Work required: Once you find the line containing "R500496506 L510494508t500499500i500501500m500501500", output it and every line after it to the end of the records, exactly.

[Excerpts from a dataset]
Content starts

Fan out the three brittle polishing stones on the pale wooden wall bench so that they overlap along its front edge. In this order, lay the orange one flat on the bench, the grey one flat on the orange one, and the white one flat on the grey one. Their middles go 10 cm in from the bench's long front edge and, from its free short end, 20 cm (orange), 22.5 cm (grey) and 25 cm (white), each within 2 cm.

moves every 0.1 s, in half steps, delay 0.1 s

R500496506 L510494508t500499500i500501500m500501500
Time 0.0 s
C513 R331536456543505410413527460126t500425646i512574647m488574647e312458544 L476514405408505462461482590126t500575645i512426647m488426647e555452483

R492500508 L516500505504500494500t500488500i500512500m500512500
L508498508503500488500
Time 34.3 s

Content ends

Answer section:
R500496506 L510494508t500499500i500501500m500501500
Time 0.0 s
C513 R331536456543505410413527460126t500425646i512574647m488574647e312458544 L476514405408505462461482590126t500575645i512426647m488426647e555452483

R492500508 L516500505504500494500t500488500i500512500m500512500
L508498508503500488500
Time 34.3 s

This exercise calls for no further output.